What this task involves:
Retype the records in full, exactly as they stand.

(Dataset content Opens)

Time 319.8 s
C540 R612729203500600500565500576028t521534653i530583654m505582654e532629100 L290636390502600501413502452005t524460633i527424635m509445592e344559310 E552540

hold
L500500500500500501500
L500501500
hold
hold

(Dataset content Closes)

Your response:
Time 319.8 s
C540 R612729203500600500565500576028t521534653i530583654m505582654e532629100 L290636390502600501413502452005t524460633i527424635m509445592e344559310 E552540

hold
L500500500500500501500
L500501500
hold
hold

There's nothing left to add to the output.